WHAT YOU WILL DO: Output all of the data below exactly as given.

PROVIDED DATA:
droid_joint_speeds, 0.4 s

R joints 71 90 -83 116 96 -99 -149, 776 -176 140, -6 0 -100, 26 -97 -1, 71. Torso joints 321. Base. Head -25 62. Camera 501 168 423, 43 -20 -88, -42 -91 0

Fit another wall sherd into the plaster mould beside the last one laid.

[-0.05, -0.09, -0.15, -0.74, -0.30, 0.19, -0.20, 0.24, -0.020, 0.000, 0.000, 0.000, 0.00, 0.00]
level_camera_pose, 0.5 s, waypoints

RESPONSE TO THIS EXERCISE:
droid_joint_speeds, 0.4 s

R joints 71 90 -83 116 96 -99 -149, 776 -176 140, -6 0 -100, 26 -97 -1, 71. Torso joints 321. Base. Head -25 62. Camera 501 168 423, 43 -20 -88, -42 -91 0

Fit another wall sherd into the plaster mould beside the last one laid.

[-0.05, -0.09, -0.15, -0.74, -0.30, 0.19, -0.20, 0.24, -0.020, 0.000, 0.000, 0.000, 0.00, 0.00]
level_camera_pose, 0.5 s, waypoints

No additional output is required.